Bellow sees the problems of the modern world as essentially matters of the spirit. In a high-pressure, pluralistic, threatening, materialistic world, people must find a way to live and to remain human. Tommy does this by recognizing that human beings must accept and share one another’s burdens.

Tommy Wilhelm is a loser. He is divorced, unemployed, broke, undereducated, self-indulgent, and dependent (on pills and his father, among other things). He lives in a hotel in New York City and wants desperately to put his life in order.
Wilhelm thinks of his life as a series of setbacks. A good part of his youth was wasted unsuccessfully trying to make it as an actor in Hollywood. After which he spent several years as a salesman of children's furniture before falling out with the management and resigning. He and his wife are incompatible, but she will not give him a divorce; he feels she is turning his two children against him even as she sends him bills.

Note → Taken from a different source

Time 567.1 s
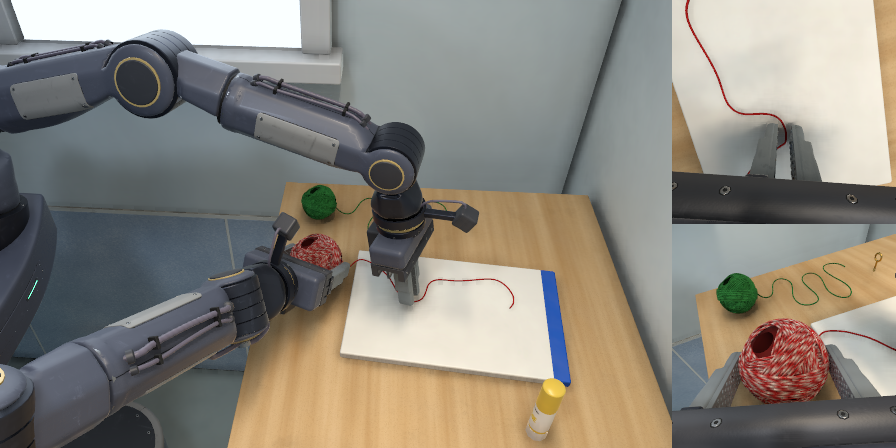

And his father, from whom he expects a little sympathy and understanding if not monetary assistance, is cold to him.

Tommy, like all Bellow protagonists, has trouble determining how to cope with the modern world.

Tommy makes one last grasp for success by investing in the commodities market under the dubious influence of Dr. Tamkin. His money quickly evaporates and with it his hopes.

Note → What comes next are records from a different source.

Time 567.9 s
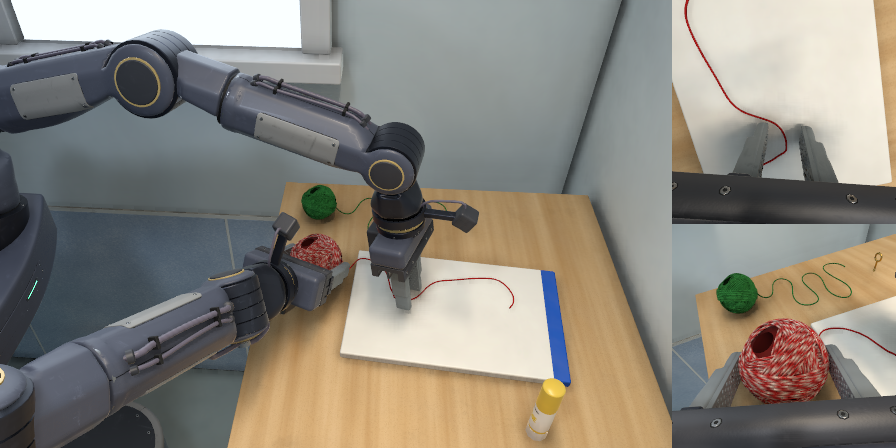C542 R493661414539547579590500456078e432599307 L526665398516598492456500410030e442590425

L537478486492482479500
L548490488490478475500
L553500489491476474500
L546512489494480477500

Wilhelm must stop playing the "roles" he has been acted and he must find the person that he really is. For instance, throughout the book, he is seen, and sees himself, as "Dr. Adler's son." Later, Tommy becomes attached to Tamkin and the same disattachment is necessary. He needs also to release himself from money's grip and so he must lose all of his money to drive away its lead. Further still, he needs to release himself from Margaret, not from his obligations as a father, but from his victimization of her. In short, the paradox lies in the fact that one must lose everything in order to be free.

The other and final element that frees Tommy is that of love. At this lowest point, Tommy realizes that death is the only way to make connection with other people. Prior to the last scene he sees it only as one more form of alienation and is unwilling to sympathize with the dying all around him. Now Tommy becomes part of the "larger body" of humanity, instead of always being isolated in the crowd. After looking at the body of a man he does not know, breaks into uncontrollable weeping. In the end Tommy feels love for the people around him, and he feels love for the stranger in the coffin. It is a beautiful irony that the self-same society that constricted him can, in the end, be a freeing force also.

The end of the novel is a sharp contrast to the whole novel. Throughout the novel we see the cruelties, self-centeredness and the triumph of the spirituality.
Tommy whole heartedly cries over the coffin of the unknown person. At first, he cries out of his on misfortune and suffering. But at a certain stage he forgets about his own suffering. He truly cries for the dead man. The dead person is not his friend and relative. But still Tommy feels a connection with him. This is a human connection. There is no a slightest element of materialism or self centeredness. Thus, the novelist shows that even is a materialistic society like New York humans can act like human and feel selfless sympathy for others.